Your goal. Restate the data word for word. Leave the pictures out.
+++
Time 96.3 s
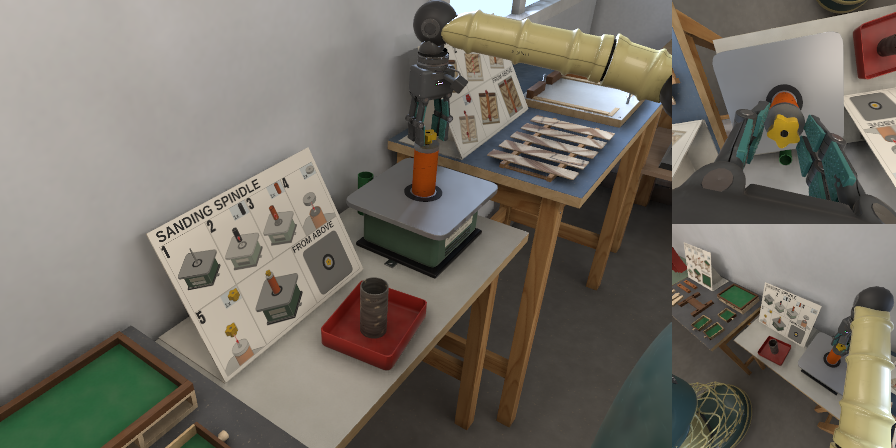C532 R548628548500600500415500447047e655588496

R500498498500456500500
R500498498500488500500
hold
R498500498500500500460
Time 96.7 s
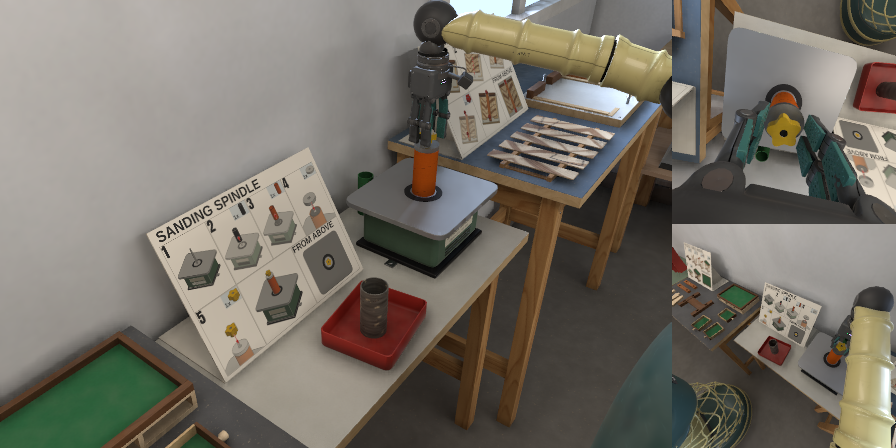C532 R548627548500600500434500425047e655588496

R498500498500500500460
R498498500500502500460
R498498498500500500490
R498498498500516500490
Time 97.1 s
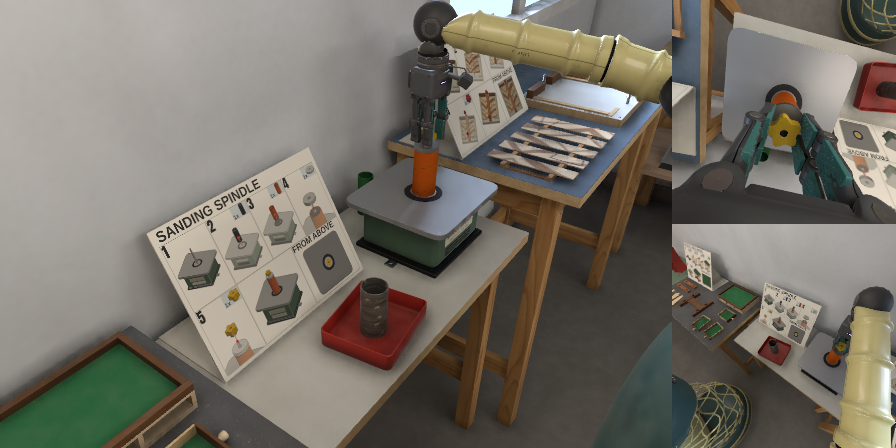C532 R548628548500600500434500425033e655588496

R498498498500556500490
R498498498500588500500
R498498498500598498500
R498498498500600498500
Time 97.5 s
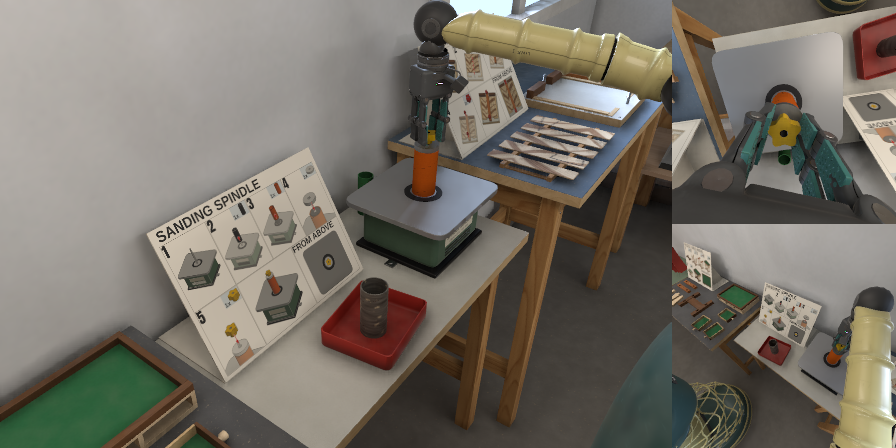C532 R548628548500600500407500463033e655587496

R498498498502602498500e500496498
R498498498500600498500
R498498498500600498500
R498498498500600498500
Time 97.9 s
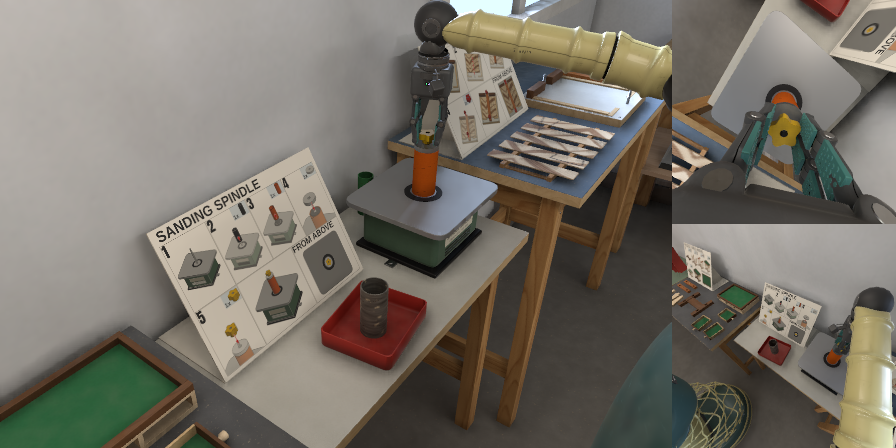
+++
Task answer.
Time 96.3 s
C532 R548628548500600500415500447047e655588496

R500498498500456500500
R500498498500488500500
hold
R498500498500500500460
Time 96.7 s
C532 R548627548500600500434500425047e655588496

R498500498500500500460
R498498500500502500460
R498498498500500500490
R498498498500516500490
Time 97.1 s
C532 R548628548500600500434500425033e655588496

R498498498500556500490
R498498498500588500500
R498498498500598498500
R498498498500600498500
Time 97.5 s
C532 R548628548500600500407500463033e655587496

R498498498502602498500e500496498
R498498498500600498500
R498498498500600498500
R498498498500600498500
Time 97.9 s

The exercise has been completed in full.